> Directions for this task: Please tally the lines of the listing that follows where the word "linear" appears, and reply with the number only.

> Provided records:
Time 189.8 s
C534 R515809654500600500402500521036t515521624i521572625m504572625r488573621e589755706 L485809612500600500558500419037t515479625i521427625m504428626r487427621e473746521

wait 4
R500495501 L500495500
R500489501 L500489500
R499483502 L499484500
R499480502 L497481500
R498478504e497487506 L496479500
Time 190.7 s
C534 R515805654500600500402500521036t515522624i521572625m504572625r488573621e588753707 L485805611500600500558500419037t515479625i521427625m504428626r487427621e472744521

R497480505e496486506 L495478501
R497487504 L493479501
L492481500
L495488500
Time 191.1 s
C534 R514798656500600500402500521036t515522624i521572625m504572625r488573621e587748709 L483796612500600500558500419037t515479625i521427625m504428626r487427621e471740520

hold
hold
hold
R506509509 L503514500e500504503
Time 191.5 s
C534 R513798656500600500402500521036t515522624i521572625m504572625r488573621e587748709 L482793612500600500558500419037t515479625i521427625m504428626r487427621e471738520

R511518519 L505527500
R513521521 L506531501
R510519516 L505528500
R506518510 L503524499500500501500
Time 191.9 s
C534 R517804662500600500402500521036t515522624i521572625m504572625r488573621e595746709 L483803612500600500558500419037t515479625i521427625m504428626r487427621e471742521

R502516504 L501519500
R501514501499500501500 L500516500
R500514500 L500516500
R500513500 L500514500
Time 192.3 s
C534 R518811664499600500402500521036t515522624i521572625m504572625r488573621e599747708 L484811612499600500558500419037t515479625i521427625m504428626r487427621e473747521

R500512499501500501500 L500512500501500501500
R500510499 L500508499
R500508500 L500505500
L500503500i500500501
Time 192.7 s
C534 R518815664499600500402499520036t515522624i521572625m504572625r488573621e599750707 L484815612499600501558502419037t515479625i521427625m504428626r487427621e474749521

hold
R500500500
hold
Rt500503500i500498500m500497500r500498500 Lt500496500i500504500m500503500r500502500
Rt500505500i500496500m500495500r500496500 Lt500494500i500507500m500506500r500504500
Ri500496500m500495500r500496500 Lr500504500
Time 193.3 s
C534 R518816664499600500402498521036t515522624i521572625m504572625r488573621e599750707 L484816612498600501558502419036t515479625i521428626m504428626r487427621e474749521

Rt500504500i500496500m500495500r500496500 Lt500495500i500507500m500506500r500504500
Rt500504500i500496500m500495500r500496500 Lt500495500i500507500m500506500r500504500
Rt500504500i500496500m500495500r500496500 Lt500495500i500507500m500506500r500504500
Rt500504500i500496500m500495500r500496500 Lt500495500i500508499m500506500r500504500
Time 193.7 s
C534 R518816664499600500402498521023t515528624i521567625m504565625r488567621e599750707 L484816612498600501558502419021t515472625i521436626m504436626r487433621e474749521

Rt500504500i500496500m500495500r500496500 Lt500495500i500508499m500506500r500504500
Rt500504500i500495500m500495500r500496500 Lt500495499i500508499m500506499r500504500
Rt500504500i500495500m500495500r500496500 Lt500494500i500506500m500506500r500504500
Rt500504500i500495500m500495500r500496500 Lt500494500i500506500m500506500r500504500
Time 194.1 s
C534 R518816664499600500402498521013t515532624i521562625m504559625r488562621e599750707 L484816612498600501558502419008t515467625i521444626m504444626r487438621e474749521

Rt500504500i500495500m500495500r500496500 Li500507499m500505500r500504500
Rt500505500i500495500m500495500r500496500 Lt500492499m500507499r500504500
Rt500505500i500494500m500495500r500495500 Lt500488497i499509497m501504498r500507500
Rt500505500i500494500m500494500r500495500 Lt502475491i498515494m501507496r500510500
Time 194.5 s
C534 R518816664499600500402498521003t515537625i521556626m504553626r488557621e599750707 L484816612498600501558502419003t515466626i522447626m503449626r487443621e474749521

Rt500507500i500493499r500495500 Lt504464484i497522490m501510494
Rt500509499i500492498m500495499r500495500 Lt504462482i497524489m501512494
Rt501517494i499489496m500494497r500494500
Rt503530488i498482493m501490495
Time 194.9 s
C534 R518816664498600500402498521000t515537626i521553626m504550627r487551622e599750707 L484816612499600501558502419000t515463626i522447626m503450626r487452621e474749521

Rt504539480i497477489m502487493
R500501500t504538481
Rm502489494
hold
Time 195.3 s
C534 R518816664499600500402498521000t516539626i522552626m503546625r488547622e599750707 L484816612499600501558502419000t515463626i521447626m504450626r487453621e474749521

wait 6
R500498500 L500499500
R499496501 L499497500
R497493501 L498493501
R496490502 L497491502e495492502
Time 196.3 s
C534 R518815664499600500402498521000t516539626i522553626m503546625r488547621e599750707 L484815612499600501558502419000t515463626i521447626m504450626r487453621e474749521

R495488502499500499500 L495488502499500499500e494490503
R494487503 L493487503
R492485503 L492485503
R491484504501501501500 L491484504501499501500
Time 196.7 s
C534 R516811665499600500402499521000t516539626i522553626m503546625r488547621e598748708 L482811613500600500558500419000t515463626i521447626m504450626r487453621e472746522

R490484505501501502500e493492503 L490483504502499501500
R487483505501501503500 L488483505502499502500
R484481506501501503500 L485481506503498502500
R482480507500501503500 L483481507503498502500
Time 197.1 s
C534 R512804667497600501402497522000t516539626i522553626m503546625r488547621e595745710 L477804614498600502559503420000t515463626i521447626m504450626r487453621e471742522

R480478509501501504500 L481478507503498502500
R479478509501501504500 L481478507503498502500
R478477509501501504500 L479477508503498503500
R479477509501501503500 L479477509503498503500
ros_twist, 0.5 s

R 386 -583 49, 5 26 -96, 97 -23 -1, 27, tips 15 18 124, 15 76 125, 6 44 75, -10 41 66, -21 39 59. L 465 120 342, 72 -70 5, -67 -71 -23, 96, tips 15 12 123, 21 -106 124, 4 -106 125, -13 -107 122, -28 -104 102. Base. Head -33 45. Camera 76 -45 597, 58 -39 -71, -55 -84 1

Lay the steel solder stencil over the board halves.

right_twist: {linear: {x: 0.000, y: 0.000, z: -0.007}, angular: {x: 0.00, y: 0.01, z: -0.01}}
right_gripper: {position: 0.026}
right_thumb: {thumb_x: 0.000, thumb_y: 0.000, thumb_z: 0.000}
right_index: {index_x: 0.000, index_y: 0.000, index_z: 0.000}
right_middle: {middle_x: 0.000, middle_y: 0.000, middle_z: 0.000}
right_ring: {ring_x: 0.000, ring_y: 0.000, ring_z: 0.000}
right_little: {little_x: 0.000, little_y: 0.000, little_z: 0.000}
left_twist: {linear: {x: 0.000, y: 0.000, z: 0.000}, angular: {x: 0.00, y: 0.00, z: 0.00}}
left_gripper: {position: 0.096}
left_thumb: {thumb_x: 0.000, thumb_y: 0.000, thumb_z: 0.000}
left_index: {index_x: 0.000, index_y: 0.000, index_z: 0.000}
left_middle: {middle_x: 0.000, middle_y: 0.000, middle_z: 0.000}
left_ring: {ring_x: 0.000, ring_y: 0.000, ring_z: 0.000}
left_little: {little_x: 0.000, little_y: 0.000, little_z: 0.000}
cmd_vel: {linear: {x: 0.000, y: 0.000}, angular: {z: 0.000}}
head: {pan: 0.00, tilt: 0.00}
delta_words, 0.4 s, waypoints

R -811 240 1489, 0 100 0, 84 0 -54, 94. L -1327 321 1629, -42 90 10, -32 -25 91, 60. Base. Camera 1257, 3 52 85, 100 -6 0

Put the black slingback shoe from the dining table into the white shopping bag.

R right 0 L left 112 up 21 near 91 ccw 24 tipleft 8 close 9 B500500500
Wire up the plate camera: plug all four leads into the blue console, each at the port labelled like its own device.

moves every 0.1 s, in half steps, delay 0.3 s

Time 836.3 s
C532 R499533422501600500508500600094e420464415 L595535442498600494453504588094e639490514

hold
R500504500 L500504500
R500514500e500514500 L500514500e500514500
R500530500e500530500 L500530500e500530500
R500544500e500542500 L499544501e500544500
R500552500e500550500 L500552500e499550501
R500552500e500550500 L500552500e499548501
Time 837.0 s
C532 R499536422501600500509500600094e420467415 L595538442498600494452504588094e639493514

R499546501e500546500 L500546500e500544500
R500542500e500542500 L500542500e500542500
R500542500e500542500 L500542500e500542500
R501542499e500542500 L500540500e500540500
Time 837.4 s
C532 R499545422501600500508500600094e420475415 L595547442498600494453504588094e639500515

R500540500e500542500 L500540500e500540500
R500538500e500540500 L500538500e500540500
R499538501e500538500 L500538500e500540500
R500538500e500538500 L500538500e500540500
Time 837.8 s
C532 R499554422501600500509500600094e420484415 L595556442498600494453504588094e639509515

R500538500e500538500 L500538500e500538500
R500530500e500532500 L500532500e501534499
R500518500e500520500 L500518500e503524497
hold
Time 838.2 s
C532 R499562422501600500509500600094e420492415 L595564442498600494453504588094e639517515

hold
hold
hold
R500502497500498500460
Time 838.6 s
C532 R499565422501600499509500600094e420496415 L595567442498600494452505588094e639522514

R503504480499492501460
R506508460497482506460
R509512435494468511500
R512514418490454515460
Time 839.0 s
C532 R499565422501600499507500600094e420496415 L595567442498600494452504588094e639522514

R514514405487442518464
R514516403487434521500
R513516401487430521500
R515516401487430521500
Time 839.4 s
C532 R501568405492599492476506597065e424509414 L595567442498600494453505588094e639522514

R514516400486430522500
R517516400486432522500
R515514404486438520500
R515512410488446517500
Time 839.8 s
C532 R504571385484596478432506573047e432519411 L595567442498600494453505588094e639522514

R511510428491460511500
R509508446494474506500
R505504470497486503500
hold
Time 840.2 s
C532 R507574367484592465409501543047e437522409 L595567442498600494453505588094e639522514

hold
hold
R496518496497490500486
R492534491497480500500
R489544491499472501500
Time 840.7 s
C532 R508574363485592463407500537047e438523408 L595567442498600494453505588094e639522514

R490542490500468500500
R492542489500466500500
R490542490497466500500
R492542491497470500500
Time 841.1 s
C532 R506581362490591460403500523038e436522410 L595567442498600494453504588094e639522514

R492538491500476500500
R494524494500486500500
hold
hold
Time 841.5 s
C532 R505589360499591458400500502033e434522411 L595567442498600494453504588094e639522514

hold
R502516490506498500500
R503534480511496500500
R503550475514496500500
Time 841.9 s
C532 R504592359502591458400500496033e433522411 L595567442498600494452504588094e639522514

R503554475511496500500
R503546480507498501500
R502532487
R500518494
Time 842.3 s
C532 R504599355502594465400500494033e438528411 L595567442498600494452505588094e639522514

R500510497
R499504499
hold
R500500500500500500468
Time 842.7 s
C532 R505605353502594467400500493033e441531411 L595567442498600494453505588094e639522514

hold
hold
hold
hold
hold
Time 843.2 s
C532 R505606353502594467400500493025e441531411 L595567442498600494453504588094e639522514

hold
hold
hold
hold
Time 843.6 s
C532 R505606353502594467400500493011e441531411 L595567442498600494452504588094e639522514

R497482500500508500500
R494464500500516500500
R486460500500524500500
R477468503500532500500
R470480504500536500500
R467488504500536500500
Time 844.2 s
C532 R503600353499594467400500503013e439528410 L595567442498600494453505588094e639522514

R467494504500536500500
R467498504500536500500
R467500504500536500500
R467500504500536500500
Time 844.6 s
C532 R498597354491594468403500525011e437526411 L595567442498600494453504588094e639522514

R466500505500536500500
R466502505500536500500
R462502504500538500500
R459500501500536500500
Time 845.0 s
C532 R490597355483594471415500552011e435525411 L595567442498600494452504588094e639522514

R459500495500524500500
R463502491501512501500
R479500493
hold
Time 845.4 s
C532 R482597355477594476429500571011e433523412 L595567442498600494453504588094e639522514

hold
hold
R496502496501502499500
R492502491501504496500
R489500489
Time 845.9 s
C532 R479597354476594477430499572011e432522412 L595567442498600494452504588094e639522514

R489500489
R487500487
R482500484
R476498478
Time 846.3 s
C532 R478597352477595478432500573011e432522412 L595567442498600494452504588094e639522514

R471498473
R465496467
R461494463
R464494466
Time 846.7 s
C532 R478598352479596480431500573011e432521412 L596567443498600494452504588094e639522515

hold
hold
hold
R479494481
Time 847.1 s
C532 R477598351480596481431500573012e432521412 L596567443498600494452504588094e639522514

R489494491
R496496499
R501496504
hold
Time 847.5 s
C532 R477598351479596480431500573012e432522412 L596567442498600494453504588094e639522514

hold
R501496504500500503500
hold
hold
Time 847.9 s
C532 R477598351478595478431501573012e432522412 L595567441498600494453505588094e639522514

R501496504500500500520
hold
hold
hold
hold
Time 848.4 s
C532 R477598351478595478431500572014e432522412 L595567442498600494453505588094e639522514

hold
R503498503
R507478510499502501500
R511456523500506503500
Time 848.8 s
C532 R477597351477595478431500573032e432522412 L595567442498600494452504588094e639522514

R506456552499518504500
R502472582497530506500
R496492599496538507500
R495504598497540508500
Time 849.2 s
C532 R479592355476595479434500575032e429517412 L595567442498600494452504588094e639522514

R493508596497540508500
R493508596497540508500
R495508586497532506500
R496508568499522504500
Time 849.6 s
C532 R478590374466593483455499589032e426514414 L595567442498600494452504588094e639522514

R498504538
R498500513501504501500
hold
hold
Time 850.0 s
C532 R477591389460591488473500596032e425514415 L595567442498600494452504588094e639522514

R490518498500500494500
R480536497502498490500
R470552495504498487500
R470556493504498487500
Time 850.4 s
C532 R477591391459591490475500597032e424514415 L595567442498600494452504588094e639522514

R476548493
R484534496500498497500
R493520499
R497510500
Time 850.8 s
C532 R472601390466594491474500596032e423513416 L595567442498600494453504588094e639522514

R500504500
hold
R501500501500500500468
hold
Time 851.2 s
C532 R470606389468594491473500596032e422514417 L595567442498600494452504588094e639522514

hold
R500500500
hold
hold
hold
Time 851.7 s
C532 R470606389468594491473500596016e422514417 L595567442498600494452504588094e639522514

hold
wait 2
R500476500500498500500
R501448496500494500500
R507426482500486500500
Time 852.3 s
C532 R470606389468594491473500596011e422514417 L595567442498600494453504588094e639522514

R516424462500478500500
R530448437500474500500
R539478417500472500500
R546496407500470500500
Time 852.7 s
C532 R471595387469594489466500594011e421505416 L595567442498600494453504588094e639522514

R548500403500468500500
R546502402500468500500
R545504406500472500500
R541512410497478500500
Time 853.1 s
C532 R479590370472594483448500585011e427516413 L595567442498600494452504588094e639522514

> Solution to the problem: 3